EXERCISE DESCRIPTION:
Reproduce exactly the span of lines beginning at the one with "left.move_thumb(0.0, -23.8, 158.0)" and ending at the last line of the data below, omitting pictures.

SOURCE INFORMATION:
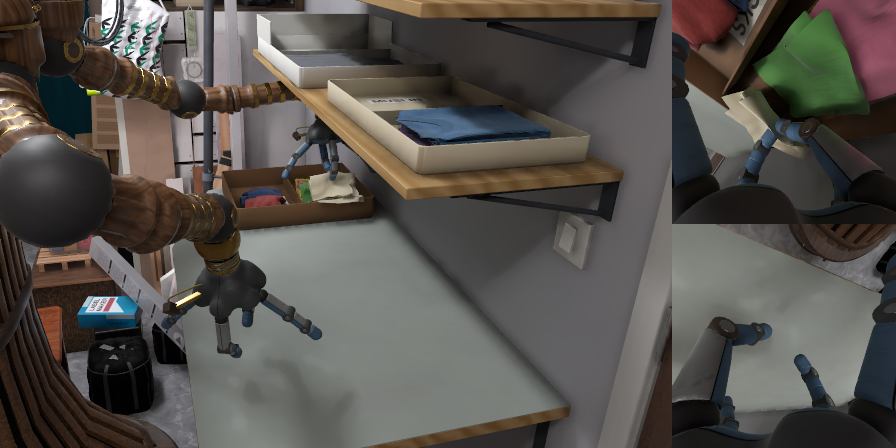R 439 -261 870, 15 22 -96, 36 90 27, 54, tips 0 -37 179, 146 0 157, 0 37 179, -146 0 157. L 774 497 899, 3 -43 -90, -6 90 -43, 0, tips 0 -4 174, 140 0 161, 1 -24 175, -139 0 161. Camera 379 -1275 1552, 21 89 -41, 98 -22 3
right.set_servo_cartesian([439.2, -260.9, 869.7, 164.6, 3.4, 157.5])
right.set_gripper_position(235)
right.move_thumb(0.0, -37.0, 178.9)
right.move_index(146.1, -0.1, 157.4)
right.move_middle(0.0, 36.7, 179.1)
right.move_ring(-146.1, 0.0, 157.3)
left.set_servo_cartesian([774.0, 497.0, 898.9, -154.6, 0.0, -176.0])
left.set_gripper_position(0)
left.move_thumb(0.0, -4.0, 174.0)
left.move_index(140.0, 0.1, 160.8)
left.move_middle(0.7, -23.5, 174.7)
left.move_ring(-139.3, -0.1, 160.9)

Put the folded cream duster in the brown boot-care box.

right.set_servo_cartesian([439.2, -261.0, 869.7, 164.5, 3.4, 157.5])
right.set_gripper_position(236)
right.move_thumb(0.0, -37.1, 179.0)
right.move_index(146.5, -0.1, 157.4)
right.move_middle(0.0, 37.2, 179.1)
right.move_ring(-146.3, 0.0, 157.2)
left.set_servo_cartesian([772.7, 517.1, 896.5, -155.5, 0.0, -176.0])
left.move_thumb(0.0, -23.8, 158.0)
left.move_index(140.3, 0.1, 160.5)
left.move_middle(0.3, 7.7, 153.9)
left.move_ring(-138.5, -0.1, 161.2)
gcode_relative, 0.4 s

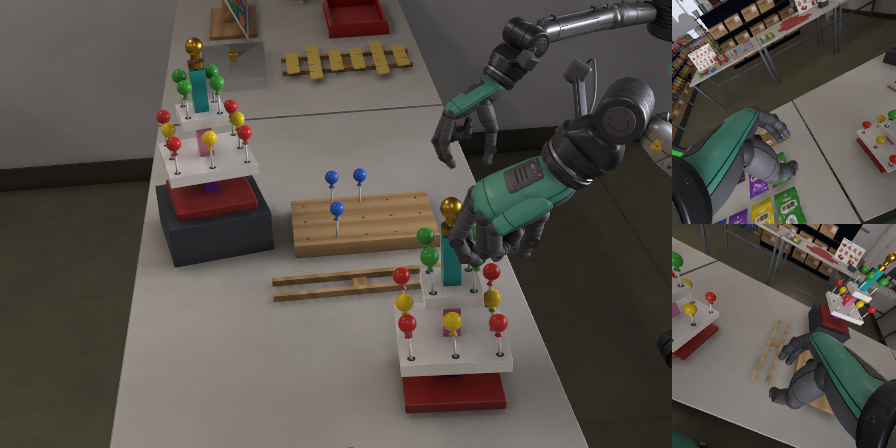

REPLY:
left.move_thumb(0.0, -23.8, 158.0)
left.move_index(140.3, 0.1, 160.5)
left.move_middle(0.3, 7.7, 153.9)
left.move_ring(-138.5, -0.1, 161.2)
gcode_relative, 0.4 s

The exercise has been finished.